Hydrology and Earth System Sciences (Nov 2021)
Characterization of soil moisture response patterns and hillslope hydrological processes through a self-organizing map
Abstract
Hydrologic events can be characterized as particular combinations of hydrological processes on a hillslope scale. To configure hydrological mechanisms, we analyzed a dataset using an unsupervised machine learning algorithm to cluster the hydrologic events based on the dissimilarity distances between the weighting components of a self-organizing map (SOM).
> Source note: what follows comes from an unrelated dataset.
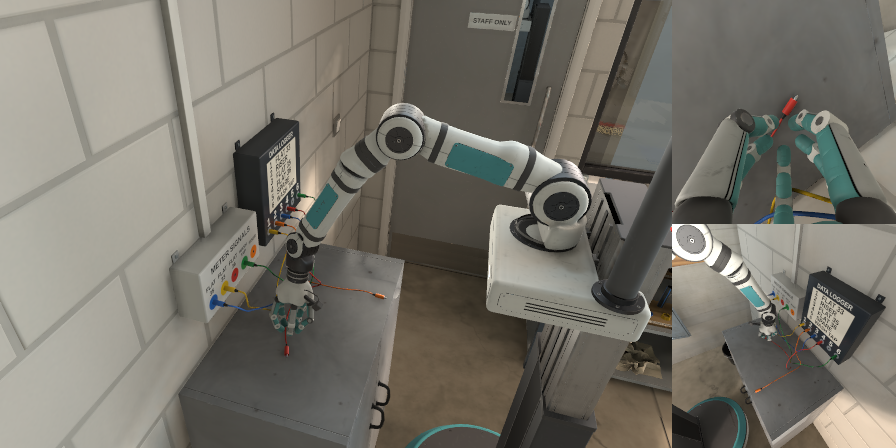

The time series of soil moisture was measured at 30 points (at 10 locations with three different depths) for 356 rainfall events on a steep, forested hillslope between 2007 and 2016. The soil moisture features for hydrologic events can be effectively represented by the antecedent soil moisture, soil moisture difference index, and standard deviation of the peak-to-peak time between rainfall and soil moisture response. Five clusters were delineated for hydrologically meaningful event classifications in the SOM representation. The two-dimensional spatial weighting patterns in the SOM provided more insights into the relationships between rainfall characteristics, antecedent wetness, and soil moisture response at different locations and depths. The distinction of the classified events could be explained by several rainfall features and antecedent soil moisture conditions that resulted in different patterns attributable to combinations of hillslope hydrological processes, vertical flow, and lateral flow along either surface or subsurface boundaries for the upslope and downslope areas.